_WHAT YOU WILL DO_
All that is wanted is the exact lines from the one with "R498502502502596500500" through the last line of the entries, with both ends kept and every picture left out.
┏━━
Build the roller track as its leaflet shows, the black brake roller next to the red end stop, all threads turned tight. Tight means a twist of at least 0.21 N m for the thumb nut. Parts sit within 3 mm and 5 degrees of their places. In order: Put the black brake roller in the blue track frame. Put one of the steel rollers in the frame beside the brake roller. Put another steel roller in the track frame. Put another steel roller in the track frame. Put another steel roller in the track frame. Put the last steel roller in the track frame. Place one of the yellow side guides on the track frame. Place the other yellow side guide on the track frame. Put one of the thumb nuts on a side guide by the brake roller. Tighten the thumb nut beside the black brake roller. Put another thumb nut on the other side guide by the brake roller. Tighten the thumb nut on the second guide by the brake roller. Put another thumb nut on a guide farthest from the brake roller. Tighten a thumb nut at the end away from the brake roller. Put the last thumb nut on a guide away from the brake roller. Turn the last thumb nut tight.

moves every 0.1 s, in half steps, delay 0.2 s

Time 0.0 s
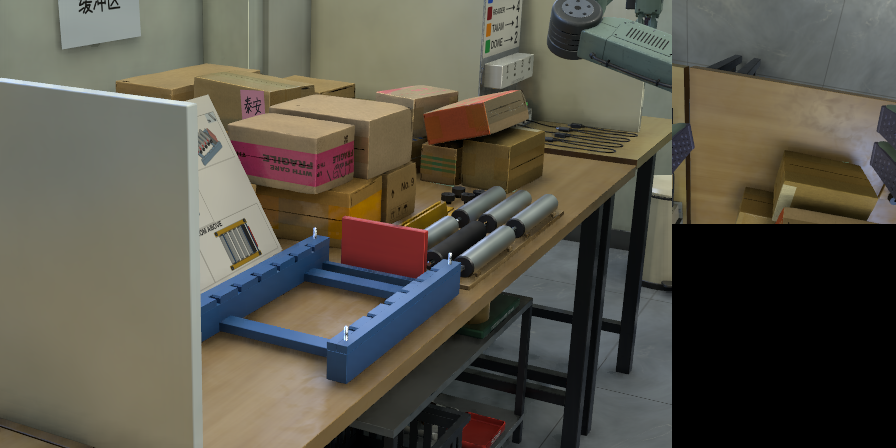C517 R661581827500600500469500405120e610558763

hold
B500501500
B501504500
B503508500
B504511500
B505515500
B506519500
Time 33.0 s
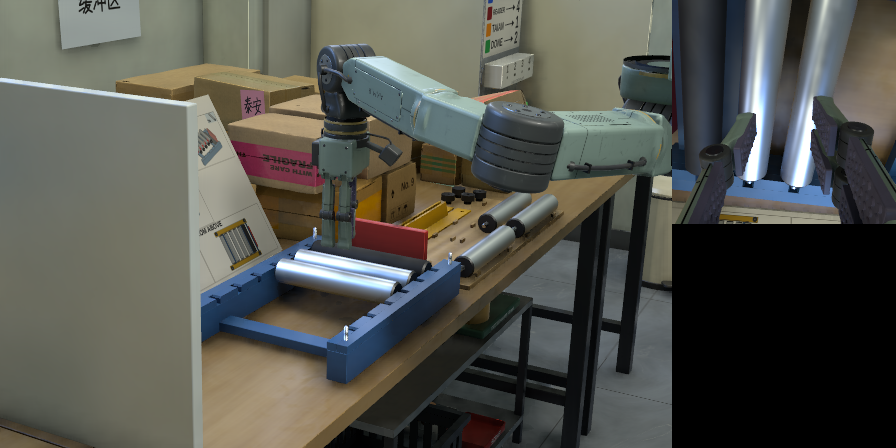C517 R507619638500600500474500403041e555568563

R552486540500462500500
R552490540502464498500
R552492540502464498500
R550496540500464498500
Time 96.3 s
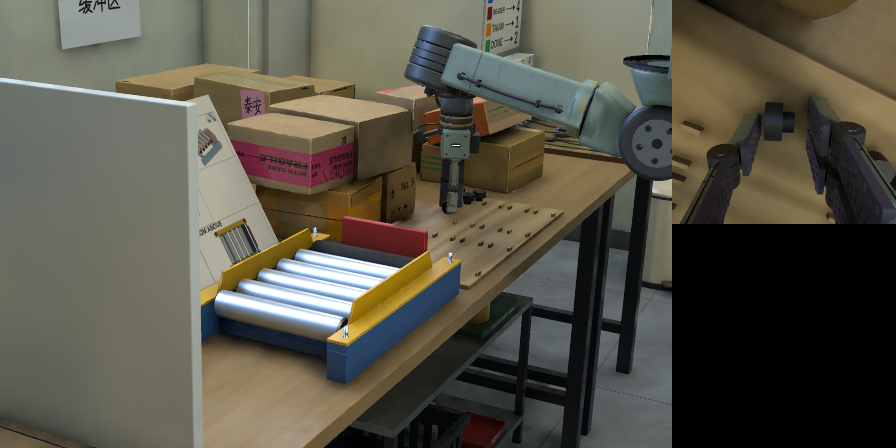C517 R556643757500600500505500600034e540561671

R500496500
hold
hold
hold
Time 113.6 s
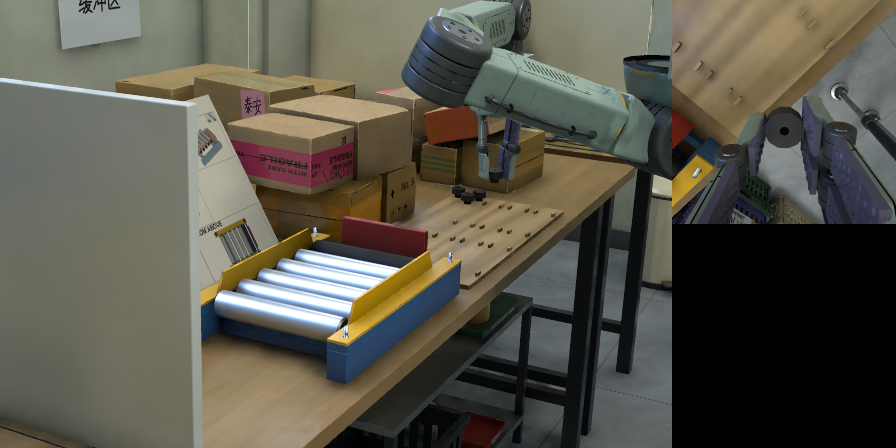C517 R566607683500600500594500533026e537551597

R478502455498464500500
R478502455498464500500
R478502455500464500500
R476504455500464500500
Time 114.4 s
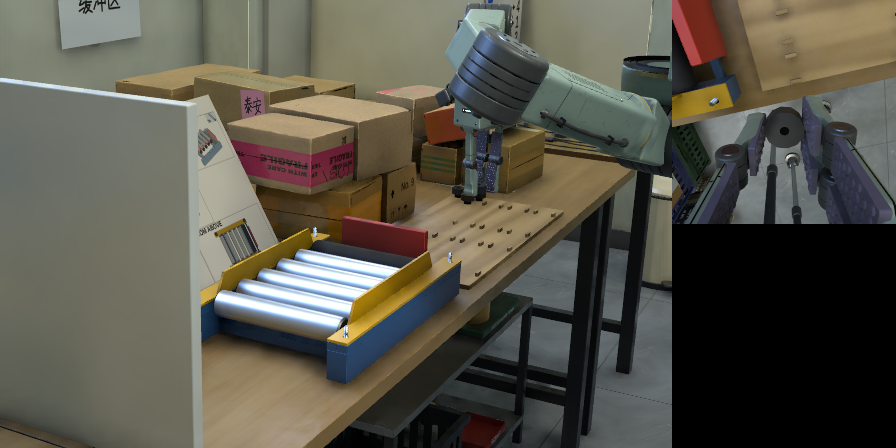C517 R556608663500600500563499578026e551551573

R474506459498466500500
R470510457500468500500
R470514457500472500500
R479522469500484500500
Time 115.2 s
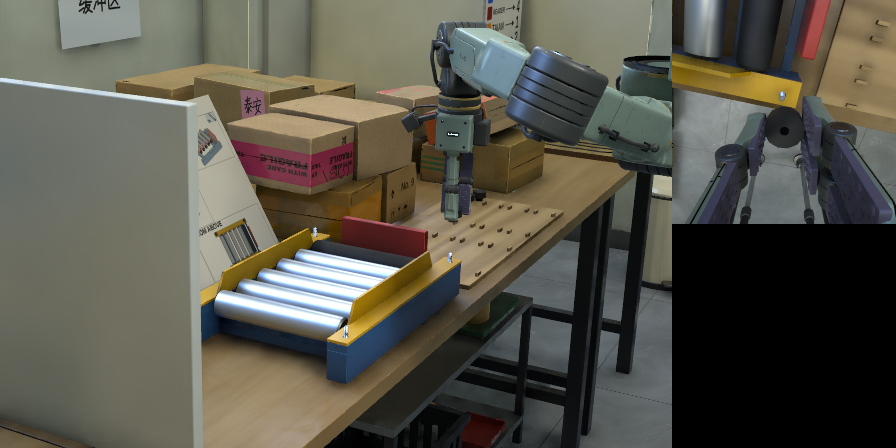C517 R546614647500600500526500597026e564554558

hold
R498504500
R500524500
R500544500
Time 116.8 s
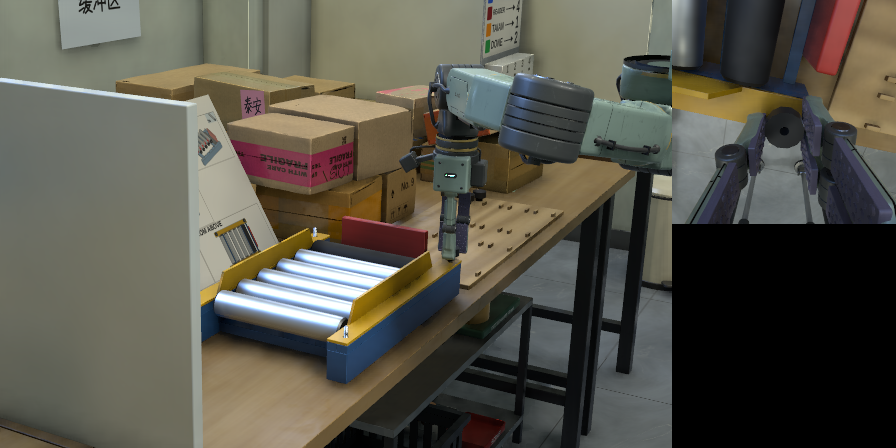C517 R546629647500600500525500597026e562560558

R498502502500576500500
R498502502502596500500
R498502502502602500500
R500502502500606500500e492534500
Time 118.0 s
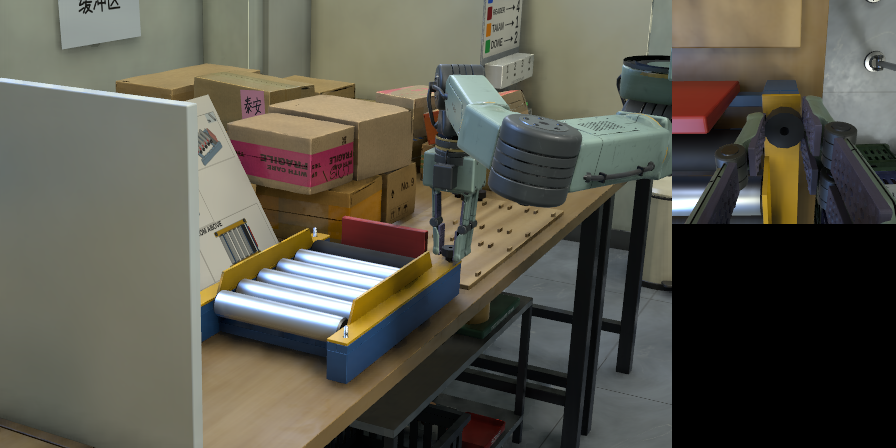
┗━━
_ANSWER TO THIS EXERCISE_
R498502502502596500500
R498502502502602500500
R500502502500606500500e492534500
Time 118.0 s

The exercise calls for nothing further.